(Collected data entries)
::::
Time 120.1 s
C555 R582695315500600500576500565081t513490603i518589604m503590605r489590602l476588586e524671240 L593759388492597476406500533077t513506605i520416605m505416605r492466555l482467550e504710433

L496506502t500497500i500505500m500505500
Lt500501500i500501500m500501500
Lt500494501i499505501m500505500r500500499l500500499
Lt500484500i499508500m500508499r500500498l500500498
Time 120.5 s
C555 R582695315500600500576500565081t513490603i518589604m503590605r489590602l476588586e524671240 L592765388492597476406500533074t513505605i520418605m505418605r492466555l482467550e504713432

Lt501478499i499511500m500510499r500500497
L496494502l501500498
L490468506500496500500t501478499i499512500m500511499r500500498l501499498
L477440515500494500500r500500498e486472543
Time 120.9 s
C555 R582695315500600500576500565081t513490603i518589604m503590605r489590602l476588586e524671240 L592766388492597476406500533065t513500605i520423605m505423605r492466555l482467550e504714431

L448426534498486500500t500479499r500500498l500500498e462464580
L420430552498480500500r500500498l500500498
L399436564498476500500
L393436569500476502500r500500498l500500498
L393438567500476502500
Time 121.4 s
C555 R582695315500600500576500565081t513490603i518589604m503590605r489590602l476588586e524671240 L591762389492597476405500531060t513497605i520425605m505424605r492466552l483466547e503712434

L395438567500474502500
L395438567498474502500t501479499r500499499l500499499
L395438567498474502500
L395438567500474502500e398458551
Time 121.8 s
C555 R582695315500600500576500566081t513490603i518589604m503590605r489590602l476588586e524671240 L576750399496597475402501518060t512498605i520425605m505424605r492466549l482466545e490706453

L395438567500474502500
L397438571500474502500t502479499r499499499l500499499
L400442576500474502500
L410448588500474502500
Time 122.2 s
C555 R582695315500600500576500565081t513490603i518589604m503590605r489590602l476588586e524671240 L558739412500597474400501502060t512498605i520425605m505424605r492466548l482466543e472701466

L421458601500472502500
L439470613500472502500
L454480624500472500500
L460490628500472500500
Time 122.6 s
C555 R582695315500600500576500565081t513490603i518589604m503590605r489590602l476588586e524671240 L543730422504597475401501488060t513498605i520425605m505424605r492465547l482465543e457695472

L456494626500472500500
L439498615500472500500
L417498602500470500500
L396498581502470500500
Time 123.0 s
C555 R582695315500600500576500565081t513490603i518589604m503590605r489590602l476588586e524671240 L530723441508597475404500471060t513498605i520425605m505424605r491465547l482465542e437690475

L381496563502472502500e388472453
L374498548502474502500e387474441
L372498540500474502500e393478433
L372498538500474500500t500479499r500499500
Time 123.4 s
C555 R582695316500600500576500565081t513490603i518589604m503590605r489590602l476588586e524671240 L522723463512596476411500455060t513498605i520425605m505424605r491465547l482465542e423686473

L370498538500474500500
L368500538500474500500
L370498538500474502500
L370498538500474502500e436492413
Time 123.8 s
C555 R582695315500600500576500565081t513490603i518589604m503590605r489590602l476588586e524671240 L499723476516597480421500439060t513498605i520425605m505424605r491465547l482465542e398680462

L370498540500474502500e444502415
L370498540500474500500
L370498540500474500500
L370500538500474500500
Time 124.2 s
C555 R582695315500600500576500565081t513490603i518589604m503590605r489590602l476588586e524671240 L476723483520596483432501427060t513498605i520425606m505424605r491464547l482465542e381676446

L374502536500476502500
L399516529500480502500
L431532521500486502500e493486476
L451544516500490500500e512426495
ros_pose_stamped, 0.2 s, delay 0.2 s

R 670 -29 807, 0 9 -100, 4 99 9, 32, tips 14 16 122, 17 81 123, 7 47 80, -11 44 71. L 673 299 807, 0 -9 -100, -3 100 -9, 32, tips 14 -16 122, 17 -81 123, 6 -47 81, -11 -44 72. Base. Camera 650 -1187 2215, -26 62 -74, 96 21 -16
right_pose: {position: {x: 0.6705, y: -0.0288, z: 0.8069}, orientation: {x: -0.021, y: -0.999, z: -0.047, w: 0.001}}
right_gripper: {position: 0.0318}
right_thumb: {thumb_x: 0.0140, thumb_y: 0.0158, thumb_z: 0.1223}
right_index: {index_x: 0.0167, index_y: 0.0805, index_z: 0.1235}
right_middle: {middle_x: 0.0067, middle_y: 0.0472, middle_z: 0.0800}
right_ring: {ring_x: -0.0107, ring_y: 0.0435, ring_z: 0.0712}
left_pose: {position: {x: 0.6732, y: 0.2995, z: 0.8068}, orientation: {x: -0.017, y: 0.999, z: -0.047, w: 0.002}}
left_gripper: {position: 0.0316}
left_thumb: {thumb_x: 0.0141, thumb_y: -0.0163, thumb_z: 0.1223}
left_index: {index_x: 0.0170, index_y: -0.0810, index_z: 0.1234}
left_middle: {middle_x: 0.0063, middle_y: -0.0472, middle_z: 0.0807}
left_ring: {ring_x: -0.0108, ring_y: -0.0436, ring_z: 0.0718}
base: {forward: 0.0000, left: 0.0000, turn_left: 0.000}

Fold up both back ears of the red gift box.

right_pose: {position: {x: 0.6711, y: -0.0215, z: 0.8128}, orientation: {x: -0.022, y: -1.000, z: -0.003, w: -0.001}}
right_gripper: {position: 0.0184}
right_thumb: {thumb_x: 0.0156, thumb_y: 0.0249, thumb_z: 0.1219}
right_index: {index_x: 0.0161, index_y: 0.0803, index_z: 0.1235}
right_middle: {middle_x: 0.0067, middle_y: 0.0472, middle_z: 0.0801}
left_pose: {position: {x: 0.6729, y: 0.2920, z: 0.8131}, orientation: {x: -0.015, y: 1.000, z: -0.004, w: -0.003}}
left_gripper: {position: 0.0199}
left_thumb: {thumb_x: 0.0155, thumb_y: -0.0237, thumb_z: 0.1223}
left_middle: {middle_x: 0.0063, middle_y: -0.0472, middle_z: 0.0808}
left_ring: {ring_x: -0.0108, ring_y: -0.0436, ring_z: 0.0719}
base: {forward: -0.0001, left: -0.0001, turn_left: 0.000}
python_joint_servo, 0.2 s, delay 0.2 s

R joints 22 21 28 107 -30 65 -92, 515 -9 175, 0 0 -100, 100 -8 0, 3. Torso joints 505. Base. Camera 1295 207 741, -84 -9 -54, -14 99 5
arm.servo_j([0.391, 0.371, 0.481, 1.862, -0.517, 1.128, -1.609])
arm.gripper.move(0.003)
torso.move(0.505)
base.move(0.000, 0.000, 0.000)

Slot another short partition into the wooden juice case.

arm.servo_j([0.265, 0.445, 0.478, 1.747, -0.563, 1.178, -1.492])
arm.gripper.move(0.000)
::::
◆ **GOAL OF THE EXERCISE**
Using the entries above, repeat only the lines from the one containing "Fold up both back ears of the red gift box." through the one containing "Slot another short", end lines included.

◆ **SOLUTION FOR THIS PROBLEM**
Fold up both back ears of the red gift box.

right_pose: {position: {x: 0.6711, y: -0.0215, z: 0.8128}, orientation: {x: -0.022, y: -1.000, z: -0.003, w: -0.001}}
right_gripper: {position: 0.0184}
right_thumb: {thumb_x: 0.0156, thumb_y: 0.0249, thumb_z: 0.1219}
right_index: {index_x: 0.0161, index_y: 0.0803, index_z: 0.1235}
right_middle: {middle_x: 0.0067, middle_y: 0.0472, middle_z: 0.0801}
left_pose: {position: {x: 0.6729, y: 0.2920, z: 0.8131}, orientation: {x: -0.015, y: 1.000, z: -0.004, w: -0.003}}
left_gripper: {position: 0.0199}
left_thumb: {thumb_x: 0.0155, thumb_y: -0.0237, thumb_z: 0.1223}
left_middle: {middle_x: 0.0063, middle_y: -0.0472, middle_z: 0.0808}
left_ring: {ring_x: -0.0108, ring_y: -0.0436, ring_z: 0.0719}
base: {forward: -0.0001, left: -0.0001, turn_left: 0.000}
python_joint_servo, 0.2 s, delay 0.2 s

R joints 22 21 28 107 -30 65 -92, 515 -9 175, 0 0 -100, 100 -8 0, 3. Torso joints 505. Base. Camera 1295 207 741, -84 -9 -54, -14 99 5
arm.servo_j([0.391, 0.371, 0.481, 1.862, -0.517, 1.128, -1.609])
arm.gripper.move(0.003)
torso.move(0.505)
base.move(0.000, 0.000, 0.000)

Slot another short partition into the wooden juice case.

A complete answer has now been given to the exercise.